Instagram : @yanis_khannoussi
Louis MEYER
Né en 1994.
Diplômé des Beaux-Arts de Paris, DNSAP, atelier Dominique Figarella, en 2020.
Louis MEYER, Sans titre (cubiste), 2019, huile et acrylique sur toile, huile sur polystyrène extrudé, 155 x 121 x 30 cm © Louis Meyer
Les formes que je propose fonctionnent comme des vecteurs de monstration. C’est-à-dire qu’un élément est là pour en présenter un autre : le tableau montre la sculpture posée dessus, la sculpture montre son socle, le socle montre le tableau. Chaque pièce mobilise une situation de réciprocité dans l’acte de montrer, sans hiérarchie entre les différents composants de l’œuvre. Ce qui conditionne la relation des parties entre elles, c’est leur mode de production. C’est ce rapport dans la façon dont chaque élément a été constitué, soit peint à part, ou peint sur, ou peint par-dessus, sculpté puis fondu, reproduit, reformé, etc. qui articule l’ensemble du travail en exposant une situation.
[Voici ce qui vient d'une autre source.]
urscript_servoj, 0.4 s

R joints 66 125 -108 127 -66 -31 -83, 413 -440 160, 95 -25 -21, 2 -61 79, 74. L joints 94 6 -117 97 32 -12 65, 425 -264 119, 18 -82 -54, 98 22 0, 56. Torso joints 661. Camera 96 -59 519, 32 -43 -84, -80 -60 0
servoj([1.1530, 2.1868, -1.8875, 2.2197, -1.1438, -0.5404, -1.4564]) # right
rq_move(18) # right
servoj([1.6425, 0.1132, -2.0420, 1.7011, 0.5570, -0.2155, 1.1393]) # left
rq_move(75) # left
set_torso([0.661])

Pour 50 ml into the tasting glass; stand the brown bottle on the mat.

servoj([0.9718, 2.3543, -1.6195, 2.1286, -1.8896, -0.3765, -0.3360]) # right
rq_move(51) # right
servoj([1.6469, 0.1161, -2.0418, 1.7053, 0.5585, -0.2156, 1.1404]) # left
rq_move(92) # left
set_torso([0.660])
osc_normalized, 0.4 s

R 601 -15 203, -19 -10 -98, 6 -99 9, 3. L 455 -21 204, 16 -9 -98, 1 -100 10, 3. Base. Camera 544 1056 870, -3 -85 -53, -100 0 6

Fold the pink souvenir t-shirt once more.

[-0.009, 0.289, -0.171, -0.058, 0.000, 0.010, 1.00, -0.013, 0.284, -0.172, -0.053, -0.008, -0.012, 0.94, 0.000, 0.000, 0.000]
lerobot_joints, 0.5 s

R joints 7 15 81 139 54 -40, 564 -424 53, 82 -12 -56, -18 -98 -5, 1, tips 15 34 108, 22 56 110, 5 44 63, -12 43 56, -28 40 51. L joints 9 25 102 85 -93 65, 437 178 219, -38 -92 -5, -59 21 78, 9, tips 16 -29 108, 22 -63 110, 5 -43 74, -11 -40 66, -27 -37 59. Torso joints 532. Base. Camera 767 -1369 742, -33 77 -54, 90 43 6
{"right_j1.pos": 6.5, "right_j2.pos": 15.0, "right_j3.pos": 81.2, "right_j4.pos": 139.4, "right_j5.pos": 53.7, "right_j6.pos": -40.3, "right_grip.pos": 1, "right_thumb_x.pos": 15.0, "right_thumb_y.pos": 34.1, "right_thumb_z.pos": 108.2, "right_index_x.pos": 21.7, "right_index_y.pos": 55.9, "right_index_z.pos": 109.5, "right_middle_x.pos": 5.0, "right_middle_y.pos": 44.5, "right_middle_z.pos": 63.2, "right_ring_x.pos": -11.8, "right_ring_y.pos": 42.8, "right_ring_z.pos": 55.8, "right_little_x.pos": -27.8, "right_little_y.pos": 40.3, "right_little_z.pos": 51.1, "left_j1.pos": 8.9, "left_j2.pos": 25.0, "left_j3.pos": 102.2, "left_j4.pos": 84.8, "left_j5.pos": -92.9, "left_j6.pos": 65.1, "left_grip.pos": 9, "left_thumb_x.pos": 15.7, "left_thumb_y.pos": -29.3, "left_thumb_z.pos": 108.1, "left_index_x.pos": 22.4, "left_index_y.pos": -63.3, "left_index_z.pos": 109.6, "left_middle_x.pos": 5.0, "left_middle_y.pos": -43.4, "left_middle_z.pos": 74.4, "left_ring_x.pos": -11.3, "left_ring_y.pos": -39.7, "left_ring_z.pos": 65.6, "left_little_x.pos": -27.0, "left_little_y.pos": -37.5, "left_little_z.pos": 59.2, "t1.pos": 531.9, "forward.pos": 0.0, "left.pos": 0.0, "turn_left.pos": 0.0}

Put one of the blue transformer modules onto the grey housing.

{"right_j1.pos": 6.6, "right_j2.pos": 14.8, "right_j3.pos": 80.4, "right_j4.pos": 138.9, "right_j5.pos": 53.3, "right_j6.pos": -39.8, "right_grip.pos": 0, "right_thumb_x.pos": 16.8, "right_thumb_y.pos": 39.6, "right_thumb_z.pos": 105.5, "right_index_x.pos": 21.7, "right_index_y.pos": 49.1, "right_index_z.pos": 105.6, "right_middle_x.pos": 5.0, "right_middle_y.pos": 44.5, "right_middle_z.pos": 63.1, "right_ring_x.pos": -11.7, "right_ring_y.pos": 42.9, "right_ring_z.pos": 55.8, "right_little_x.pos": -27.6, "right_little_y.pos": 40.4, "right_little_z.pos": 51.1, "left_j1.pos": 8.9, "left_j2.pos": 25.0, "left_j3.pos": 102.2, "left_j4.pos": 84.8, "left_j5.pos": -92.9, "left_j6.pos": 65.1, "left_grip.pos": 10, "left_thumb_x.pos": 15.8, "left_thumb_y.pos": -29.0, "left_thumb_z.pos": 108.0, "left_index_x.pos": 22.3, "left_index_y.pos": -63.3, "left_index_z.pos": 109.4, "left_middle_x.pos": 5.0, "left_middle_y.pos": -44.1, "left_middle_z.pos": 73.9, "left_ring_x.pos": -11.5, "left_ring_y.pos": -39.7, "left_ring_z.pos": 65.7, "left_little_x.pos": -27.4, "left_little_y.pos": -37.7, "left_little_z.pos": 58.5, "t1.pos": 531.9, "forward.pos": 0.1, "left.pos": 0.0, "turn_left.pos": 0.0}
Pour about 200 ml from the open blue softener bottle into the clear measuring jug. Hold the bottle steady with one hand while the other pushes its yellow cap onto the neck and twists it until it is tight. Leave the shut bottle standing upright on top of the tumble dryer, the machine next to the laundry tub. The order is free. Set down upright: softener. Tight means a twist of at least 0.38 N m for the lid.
J’utilise des objets issus de ma propre pratique ou de sources historiques en les exploitant comme un matériau toujours prêt à être réactualisé, multiplié, déformé. Je m’identifie à la figure du trickster, venant renverser les rôles et assumer une position de médiateur, ce qui autorise un va-et-vient de la dérision au sérieux. Cette position permet une manipulation du statut des objets employés. Je conçois l’illusion qui naît de ces opérations comme un artifice ; c’est le prestige, à la fois tour de magie et subversion de l’autorité. De là, découlent des recherches sur une forme de beauté déceptive qui émerge de l’incongruité des assemblages et challenge mes propres limites esthétiques. Un scepticisme assumé vis-à-vis du caractère singulier des œuvres d’art et de leur qualité présupposée me pousse donc à reconsidérer la manière dont nous regardons ces objets. On comprend dès lors que c’est le contrat de parole par lequel sont liés les acteurs du monde de l’art, établi rationnellement, qui confère à tel ou tel objet élu sa dimension d’œuvre. Finalement, le langage critique qui décompose cette relation à l’identification de l’art peut devenir un langage théorique et plastique quand ses limites sont éprouvées par la perception. Comme tout langage, il possède alors un régime poétique et esthétique propre dans lequel s’inscrit mon travail.